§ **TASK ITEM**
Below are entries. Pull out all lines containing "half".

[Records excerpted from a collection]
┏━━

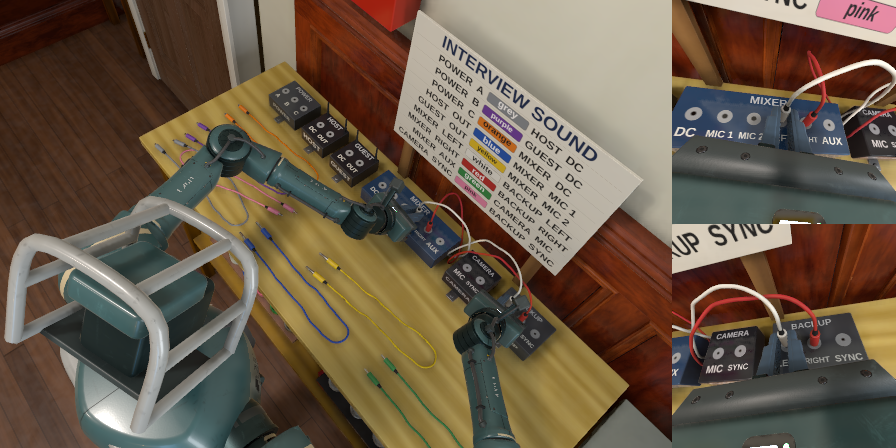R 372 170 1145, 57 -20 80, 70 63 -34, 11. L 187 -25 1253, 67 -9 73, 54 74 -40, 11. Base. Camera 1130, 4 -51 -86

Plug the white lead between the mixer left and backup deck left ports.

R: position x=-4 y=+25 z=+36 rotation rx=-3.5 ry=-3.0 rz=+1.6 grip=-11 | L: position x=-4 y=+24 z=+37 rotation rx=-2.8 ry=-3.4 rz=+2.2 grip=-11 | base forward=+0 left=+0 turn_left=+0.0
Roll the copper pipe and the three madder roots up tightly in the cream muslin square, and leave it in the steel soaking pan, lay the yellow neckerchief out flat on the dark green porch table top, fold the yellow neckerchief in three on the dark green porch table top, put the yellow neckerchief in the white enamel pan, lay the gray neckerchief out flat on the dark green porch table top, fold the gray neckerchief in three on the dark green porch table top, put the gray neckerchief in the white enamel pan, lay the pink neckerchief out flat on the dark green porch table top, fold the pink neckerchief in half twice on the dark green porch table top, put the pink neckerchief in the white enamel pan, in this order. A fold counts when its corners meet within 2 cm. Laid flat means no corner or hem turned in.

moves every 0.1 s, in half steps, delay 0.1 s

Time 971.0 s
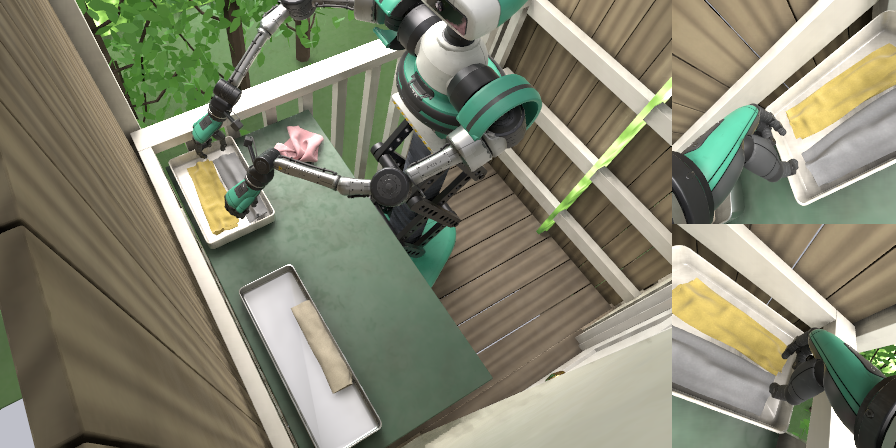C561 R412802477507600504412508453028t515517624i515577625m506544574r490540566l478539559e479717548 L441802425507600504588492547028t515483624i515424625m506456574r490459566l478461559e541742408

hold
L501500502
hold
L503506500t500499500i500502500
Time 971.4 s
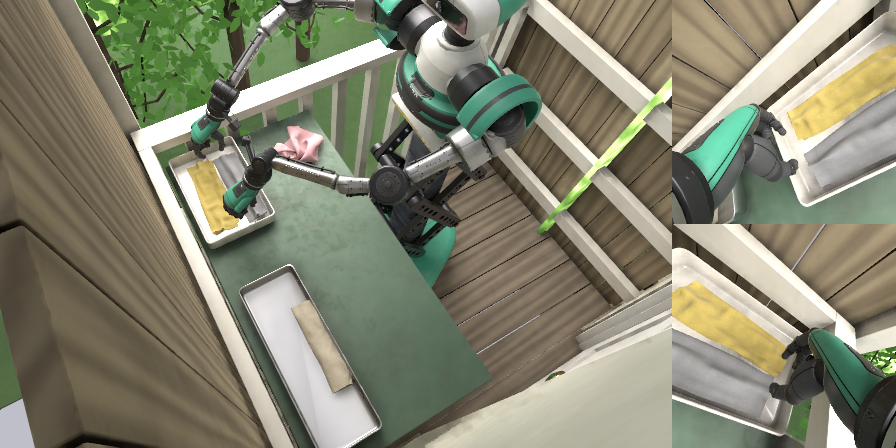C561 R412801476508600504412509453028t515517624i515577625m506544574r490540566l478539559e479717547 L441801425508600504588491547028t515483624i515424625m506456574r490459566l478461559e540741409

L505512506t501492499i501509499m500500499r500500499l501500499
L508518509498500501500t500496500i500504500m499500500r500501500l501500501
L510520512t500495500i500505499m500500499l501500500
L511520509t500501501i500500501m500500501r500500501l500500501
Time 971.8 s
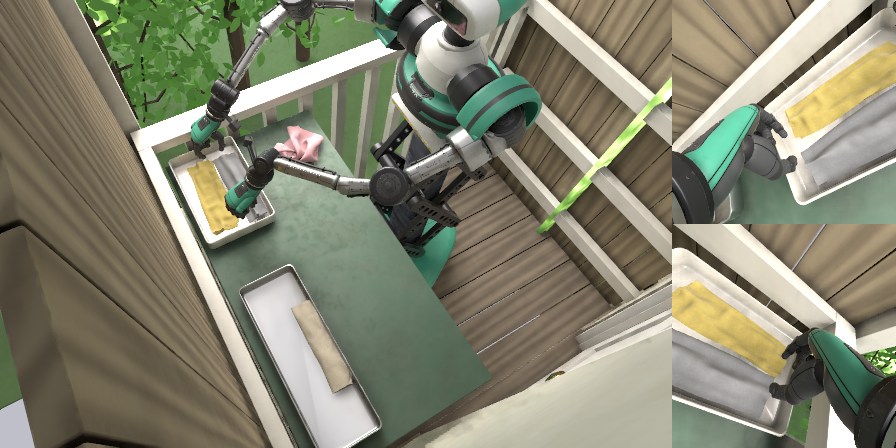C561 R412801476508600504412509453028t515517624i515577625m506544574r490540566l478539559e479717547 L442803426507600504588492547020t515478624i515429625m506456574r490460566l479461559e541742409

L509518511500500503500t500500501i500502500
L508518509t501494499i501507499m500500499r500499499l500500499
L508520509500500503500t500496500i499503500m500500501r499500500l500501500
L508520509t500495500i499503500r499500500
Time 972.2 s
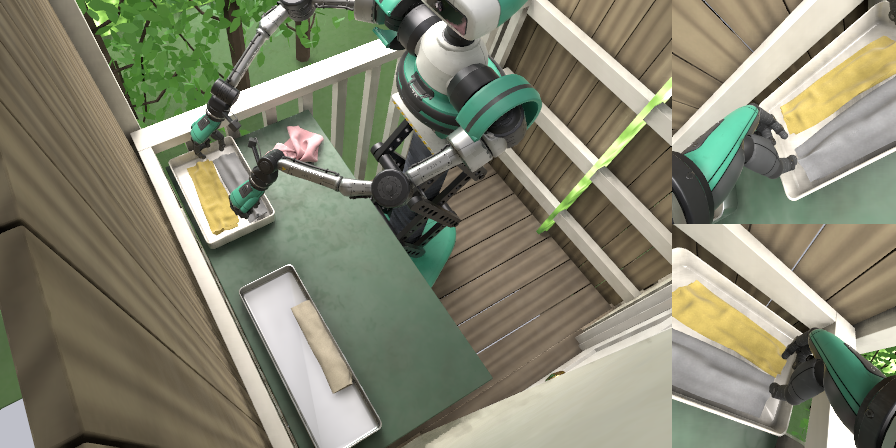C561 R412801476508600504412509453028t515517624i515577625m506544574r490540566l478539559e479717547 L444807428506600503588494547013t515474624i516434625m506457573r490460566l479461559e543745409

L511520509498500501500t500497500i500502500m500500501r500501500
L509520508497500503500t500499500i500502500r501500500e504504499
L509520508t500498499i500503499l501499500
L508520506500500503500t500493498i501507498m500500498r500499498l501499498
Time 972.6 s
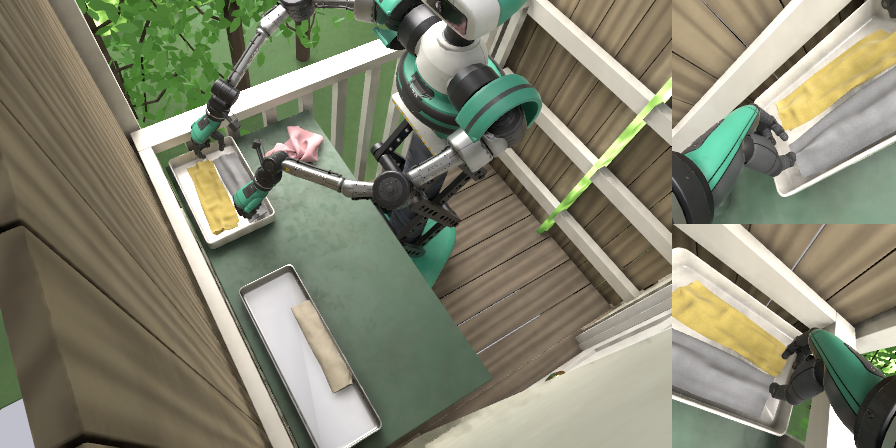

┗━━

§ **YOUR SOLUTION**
Roll the copper pipe and the three madder roots up tightly in the cream muslin square, and leave it in the steel soaking pan, lay the yellow neckerchief out flat on the dark green porch table top, fold the yellow neckerchief in three on the dark green porch table top, put the yellow neckerchief in the white enamel pan, lay the gray neckerchief out flat on the dark green porch table top, fold the gray neckerchief in three on the dark green porch table top, put the gray neckerchief in the white enamel pan, lay the pink neckerchief out flat on the dark green porch table top, fold the pink neckerchief in half twice on the dark green porch table top, put the pink neckerchief in the white enamel pan, in this order. A fold counts when its corners meet within 2 cm. Laid flat means no corner or hem turned in.
moves every 0.1 s, in half steps, delay 0.1 s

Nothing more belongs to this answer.